Welcome, guest | Sign In | My Account | Store | Cart

Downloading favicon of the website and save it to file, if website doesn't have favicon using default one.

Python, 43 lines
 1
 2
 3
 4
 5
 6
 7
 8
 9
10
11
12
13
14
15
16
17
18
19
20
21
22
23
24
25
26
27
28
29
30
31
32
33
34
35
36
37
38
39
40
41
42
43
import sys
import shutil
import urllib2
import lxml.html


HEADERS = {
    'User-Agent': 'urllib2 (Python %s)' % sys.version.split()[0],
    'Connection': 'close',
}


def get_favicon(url, path='favicon.ico', alt_icon_path='alticon.ico'):

    if not url.endswith('/'):
        url += '/'

    request = urllib2.Request(url + 'favicon.ico', headers=HEADERS)
    try:
        icon = urllib2.urlopen(request).read()
    except(urllib2.HTTPError, urllib2.URLError):
        reqest = urllib2.Request(url, headers=HEADERS)
        try:
            content = urllib2.urlopen(request).read(2048) # 2048 bytes should be enought for most of websites
        except(urllib2.HTTPError, urllib2.URLError):
            shutil.copyfile(alt_icon_path, path)
            return
        icon_path = lxml.html.fromstring(x).xpath(
            '//link[@rel="icon" or @rel="shortcut icon"]/@href'
        )
        if icon_path:
            request = urllib2.Request(url + icon_path[:1], headers=HEADERS)
            try:
                icon = urllib2.urlopen(request).read()
            except(urllib2.HTTPError, urllib2.URLError):
                shutil.copyfile(alt_icon_path, path)
                return
    
    open(path, 'wb').write(icon)


if __name__ == '__main__':
    get_favicon('http://code.activestate.com', 'favicon.ico')

1 comment

Jaime 7 years ago  # | flag

Favicon retrieval is a fun coding problem to solve, but with all the redirect following and page loads, it usually takes 3-4 seconds to retrieve a favicon.

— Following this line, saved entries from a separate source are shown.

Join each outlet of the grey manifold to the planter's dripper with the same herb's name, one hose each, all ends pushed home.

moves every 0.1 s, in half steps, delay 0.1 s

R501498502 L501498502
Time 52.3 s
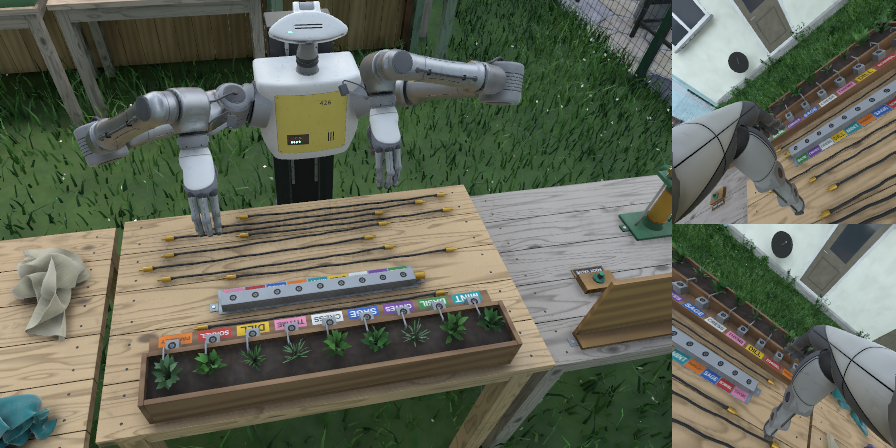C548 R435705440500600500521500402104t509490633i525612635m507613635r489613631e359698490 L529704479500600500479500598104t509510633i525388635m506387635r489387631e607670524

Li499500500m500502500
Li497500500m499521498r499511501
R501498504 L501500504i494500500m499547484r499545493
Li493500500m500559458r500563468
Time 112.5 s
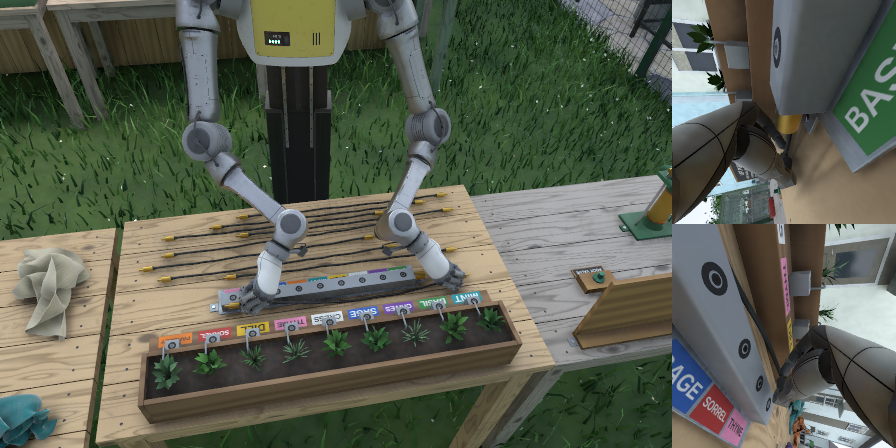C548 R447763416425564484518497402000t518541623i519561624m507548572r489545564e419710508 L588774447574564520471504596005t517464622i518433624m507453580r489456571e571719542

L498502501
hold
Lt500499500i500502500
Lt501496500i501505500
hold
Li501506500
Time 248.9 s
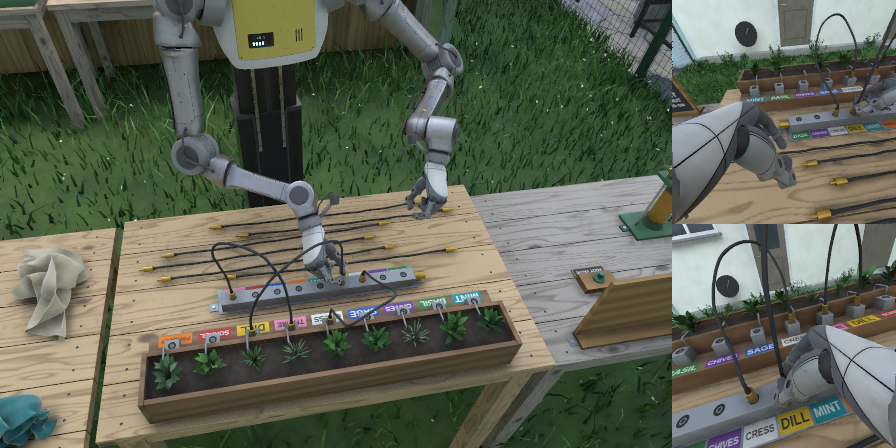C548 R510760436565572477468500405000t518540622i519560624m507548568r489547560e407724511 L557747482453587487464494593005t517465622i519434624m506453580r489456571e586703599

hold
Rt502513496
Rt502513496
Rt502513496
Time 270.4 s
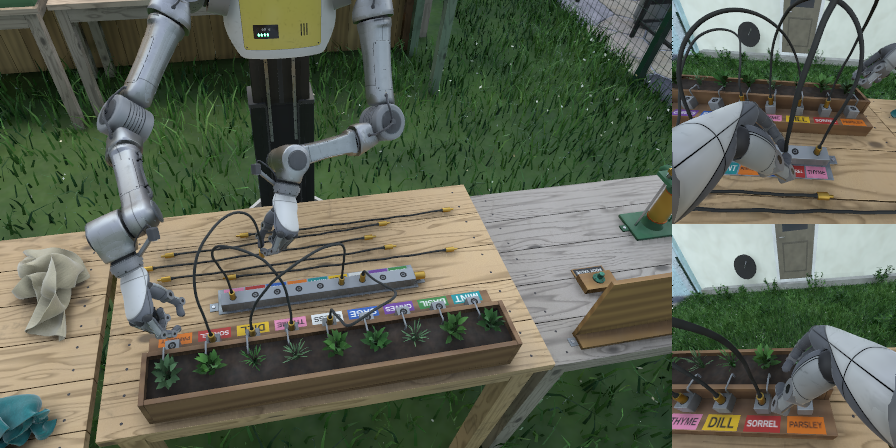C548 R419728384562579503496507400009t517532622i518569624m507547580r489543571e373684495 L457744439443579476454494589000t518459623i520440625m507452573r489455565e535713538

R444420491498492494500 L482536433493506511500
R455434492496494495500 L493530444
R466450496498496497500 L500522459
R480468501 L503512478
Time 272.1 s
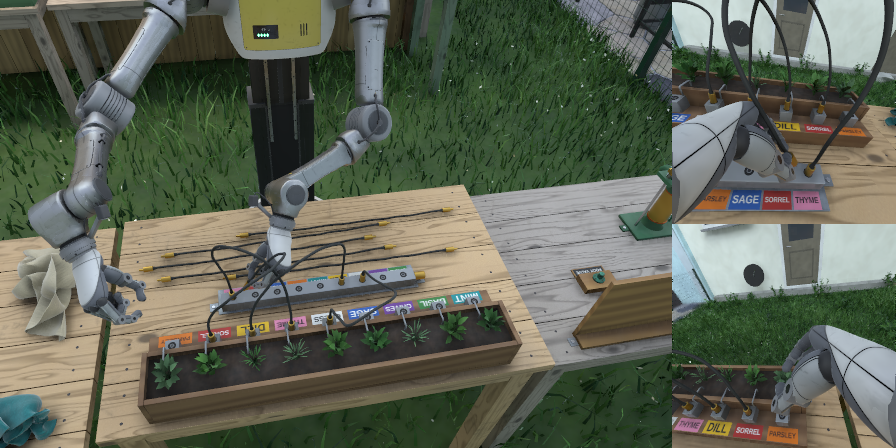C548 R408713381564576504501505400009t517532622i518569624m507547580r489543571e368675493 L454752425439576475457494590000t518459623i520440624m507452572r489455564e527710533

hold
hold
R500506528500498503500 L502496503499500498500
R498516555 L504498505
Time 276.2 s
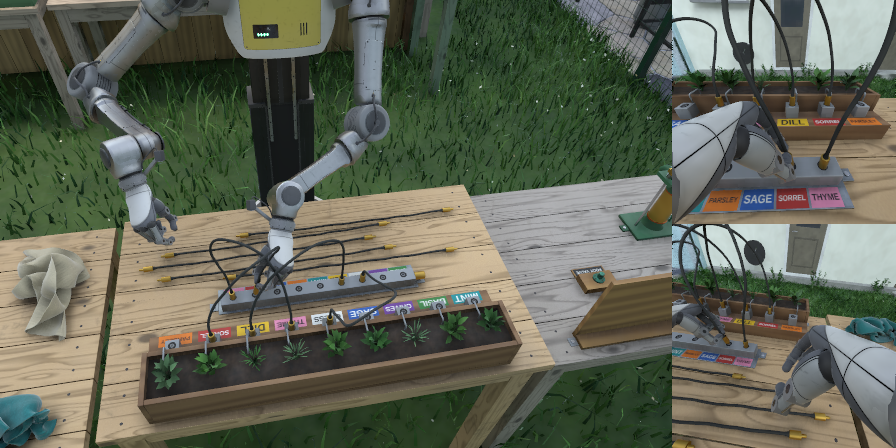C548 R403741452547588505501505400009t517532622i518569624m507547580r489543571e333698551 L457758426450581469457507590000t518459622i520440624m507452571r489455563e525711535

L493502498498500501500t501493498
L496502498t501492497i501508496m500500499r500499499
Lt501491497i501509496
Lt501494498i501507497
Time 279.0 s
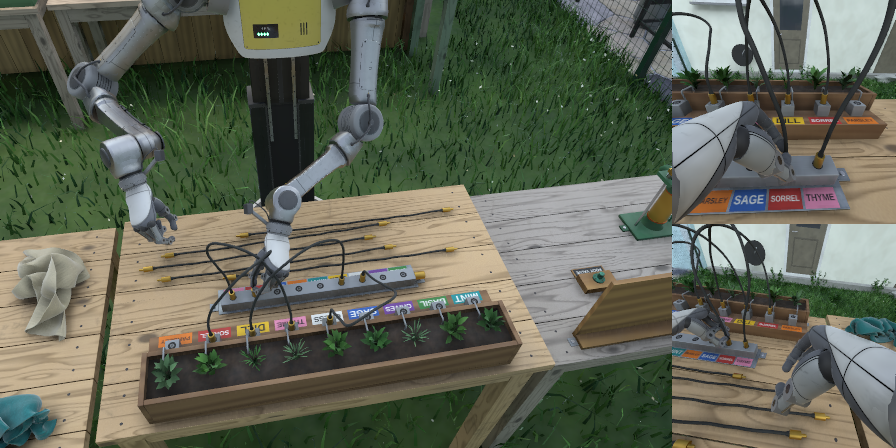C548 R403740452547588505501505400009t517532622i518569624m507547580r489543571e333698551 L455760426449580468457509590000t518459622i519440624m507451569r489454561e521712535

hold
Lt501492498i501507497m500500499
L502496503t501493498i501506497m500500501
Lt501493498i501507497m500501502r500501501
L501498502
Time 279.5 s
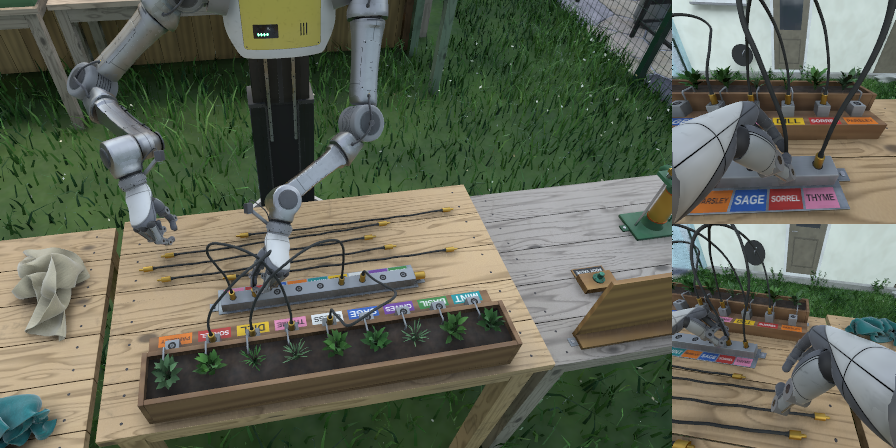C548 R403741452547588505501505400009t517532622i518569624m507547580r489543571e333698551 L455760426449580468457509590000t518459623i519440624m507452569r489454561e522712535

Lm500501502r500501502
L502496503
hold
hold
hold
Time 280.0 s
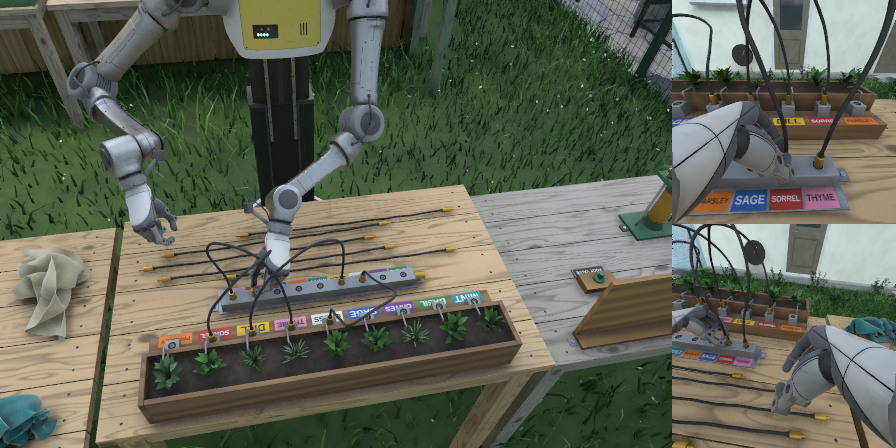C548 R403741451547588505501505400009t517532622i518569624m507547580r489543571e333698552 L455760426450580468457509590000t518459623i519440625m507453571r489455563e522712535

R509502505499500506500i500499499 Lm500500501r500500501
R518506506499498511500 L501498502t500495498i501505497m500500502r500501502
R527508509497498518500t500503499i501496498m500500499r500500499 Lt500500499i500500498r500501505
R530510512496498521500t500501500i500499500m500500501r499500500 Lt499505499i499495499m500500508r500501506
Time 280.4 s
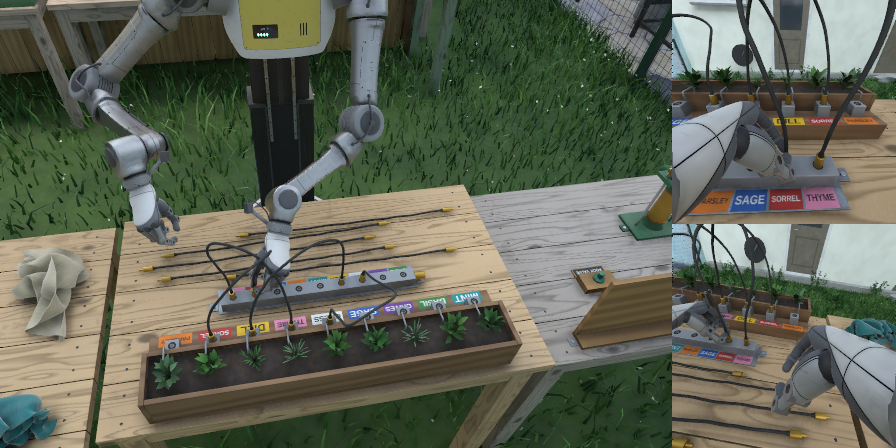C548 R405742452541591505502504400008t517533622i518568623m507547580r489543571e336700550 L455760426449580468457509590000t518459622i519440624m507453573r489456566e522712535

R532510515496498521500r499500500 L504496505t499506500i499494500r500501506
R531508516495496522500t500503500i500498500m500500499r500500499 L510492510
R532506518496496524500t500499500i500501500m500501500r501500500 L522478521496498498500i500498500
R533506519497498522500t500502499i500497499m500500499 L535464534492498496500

If you need icons faster, http://grabicon.com is a free service that lets you specify icon size, and generates unique defaults for sites that don't have an icon. This provides a uniform user experience for web/mobile applications because icons are guaranteed to be the size you requested, and never missing.

It's this simple:

http://grabicon.com/icon?domain=wikipedia.org

Or specify size, if you don't want the default 32 pixel icon:

http://grabicon.com/icon?domain=wikipedia.org&size=16

There's also a jQuery snippet to automatically add icons to the external links on your web page.